The increase in the incidence of RCC is primarily attributed to the improved detection of renal masses through abdominal imaging techniques, such as ultrasonography, computed tomography (CT), and magnetic resonance imaging (MRI) (10, 11). However, it should be noted that a significant proportion of these masses initially diagnosed as RCC based on imaging findings were ultimately determined as benign lesions upon pathological examination. The limitations of CT and MRI in accurately differentiating between malignant and benign tumors, such as oncocytoma and fat-poor angiomyolipoma (AML), have been highlighted in several studies (12–14). Bauman et al. reported that out of 916 patients who underwent partial nephrectomy with the initial diagnosis of RCC, 14.1% had benign lesions upon pathological examination following the surgery (15).
According to the Bosniak classification, cystic lesions of the kidney are classified into five categories based on CT imaging (16). Approximately half of the Bosniak 3 cysts and 83% of the Bosniak 4 cysts are malignant (17). Surgery is considered over treatment in 60% Bosniak 3 and Bosniak 4 cyst patients.
In this study, we investigated the characteristics of the patients, aged <40 years, who were operated for a renal mass with the suspicion of RCC, and determined the ratio of patients with a benign pathological diagnosis after surgery.
After obtaining approval from the Institutional Ethics Committee (approval No.: 2023/167), we conducted a retrospective evaluation of clinic database. We analyzed patients who underwent partial or radical nephrectomy between January 2012 and December 2022 because of a renal mass suspected as being RCC. Prior to surgery, all patients underwent a comprehensive physical examination and laboratory tests, including renal function tests, as well as CT or MRI. Surgery was recommended for patients with a suspicious solid renal mass or those with a Bosniak 3 or Bosniak 4 cystic lesion at our institute. The type (partial/radical) and technique (open/laparoscopic) of the surgery were determined according to the size and location of the lesion and preference of both surgeon and patient. Patients aged ≥40 years or <18 years, with no abdominal imaging or pathological report, patients with the preoperative diagnosis of a benign lesion, and those diagnosed with urothelial carcinoma were excluded from the study.
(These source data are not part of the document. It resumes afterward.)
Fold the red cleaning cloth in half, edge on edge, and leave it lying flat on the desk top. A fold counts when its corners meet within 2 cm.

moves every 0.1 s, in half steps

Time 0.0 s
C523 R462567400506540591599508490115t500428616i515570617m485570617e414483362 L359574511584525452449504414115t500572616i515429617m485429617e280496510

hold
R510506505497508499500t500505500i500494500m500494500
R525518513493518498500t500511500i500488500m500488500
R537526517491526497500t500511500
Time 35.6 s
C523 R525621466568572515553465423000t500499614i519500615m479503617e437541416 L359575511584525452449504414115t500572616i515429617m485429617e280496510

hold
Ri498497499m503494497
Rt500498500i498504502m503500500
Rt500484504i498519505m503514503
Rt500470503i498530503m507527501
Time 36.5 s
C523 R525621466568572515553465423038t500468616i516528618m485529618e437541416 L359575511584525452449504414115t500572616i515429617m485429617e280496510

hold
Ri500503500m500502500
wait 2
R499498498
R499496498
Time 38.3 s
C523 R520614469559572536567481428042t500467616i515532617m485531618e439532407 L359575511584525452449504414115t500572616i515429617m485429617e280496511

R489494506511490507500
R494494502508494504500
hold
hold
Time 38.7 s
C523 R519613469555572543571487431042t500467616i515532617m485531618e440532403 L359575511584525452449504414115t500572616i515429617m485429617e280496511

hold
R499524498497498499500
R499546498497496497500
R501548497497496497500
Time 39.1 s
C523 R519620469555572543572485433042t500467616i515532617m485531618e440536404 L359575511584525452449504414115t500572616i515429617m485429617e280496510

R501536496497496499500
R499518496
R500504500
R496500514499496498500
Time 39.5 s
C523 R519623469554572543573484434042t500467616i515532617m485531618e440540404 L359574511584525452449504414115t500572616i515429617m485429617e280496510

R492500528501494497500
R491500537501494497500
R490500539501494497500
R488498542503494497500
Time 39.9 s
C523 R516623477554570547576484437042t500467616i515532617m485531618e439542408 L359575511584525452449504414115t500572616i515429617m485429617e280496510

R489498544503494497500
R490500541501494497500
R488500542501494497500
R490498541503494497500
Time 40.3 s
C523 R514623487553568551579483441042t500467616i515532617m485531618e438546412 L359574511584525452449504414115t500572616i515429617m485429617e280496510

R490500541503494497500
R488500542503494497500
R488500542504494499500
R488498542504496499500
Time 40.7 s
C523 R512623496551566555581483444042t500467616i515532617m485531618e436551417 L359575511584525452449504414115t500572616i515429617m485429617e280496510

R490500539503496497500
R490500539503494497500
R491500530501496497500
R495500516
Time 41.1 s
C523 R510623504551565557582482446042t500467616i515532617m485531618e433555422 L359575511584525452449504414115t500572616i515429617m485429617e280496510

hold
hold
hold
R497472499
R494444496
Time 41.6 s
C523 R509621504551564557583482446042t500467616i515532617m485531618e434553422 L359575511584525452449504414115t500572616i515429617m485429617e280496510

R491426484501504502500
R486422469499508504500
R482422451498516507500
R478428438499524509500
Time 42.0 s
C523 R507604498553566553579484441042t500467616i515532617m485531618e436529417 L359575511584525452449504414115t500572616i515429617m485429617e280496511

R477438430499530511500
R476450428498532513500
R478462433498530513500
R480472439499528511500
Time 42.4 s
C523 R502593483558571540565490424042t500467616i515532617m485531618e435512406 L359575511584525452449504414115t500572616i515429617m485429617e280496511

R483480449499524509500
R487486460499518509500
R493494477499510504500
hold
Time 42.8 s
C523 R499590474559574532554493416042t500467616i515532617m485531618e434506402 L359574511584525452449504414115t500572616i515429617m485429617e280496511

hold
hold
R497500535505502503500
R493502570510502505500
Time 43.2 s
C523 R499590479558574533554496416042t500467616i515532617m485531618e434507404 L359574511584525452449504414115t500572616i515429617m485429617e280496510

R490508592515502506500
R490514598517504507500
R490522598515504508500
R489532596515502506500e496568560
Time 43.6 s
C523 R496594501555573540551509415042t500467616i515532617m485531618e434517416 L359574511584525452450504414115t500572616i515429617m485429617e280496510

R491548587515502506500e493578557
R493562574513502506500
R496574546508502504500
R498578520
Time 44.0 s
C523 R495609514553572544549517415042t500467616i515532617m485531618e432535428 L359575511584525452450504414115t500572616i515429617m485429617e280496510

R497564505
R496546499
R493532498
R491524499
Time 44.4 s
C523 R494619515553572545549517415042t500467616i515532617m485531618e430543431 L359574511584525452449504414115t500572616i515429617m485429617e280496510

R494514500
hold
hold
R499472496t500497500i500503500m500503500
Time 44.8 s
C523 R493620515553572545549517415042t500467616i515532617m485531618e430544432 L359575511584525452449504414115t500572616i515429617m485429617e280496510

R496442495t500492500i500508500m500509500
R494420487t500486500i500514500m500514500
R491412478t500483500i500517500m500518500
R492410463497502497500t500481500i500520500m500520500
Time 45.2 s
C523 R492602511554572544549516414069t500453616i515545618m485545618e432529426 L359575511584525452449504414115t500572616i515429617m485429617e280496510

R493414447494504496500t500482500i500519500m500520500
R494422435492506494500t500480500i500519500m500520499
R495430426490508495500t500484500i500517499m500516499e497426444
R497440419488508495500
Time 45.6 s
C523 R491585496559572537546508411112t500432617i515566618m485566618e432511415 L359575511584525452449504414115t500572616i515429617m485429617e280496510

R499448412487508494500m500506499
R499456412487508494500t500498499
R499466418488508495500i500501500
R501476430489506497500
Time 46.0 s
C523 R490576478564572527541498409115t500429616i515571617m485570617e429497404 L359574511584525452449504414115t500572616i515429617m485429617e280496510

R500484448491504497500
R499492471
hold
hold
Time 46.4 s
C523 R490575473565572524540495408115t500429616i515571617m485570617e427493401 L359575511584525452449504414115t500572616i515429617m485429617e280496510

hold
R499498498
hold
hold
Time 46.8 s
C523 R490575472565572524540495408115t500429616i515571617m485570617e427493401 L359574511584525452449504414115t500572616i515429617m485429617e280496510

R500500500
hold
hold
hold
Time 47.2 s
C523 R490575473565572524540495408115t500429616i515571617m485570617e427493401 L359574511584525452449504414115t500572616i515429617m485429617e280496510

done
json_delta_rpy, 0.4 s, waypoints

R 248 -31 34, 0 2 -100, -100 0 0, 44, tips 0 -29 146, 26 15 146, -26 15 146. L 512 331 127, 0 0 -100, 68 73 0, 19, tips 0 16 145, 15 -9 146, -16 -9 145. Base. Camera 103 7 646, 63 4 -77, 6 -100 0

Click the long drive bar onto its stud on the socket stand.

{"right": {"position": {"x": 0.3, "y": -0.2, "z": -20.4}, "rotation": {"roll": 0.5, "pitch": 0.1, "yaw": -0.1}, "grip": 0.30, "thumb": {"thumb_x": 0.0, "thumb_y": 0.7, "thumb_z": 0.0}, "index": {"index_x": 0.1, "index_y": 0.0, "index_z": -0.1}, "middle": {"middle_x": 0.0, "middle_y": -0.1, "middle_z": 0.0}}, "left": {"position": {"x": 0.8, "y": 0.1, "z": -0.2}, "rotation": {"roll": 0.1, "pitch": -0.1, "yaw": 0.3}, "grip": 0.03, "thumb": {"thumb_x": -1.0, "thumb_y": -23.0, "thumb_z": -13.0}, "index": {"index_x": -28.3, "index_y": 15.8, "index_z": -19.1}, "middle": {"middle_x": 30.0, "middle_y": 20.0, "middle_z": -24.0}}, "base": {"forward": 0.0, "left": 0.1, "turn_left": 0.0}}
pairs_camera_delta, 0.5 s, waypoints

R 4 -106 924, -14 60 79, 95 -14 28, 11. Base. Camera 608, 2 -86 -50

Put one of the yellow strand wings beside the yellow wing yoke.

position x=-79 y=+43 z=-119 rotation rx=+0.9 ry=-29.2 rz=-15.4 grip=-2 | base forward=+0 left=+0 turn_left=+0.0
Age at the time of surgery, gender, comorbidities, type of surgery (partial vs. radical), surgical technique (open vs. laparoscopic), laterality, clinical manifestations at presentation, size of the lesion (measured as the longest diameter during pathological examination), pathological diagnosis, multifocality, Fuhrman grade, pathological stage, surgical margin status, and duration of follow-up were recorded and analyzed in this study. Readmission to the clinic or emergency service within 30 days following the surgery was documented. The pathological evaluation was conducted based on the tumor node metastasis (TNM) classification (18). The presence of metastasis, recurrence, reoperation, and mortality proportions during the follow-up period were determined. The follow-up period was defined as the time from operative surgery up to patient’s death, or the last recorded follow-up. Informed consent was obtained from all the patients, and this study was conducted according to the principles of the Declaration of Helsinki.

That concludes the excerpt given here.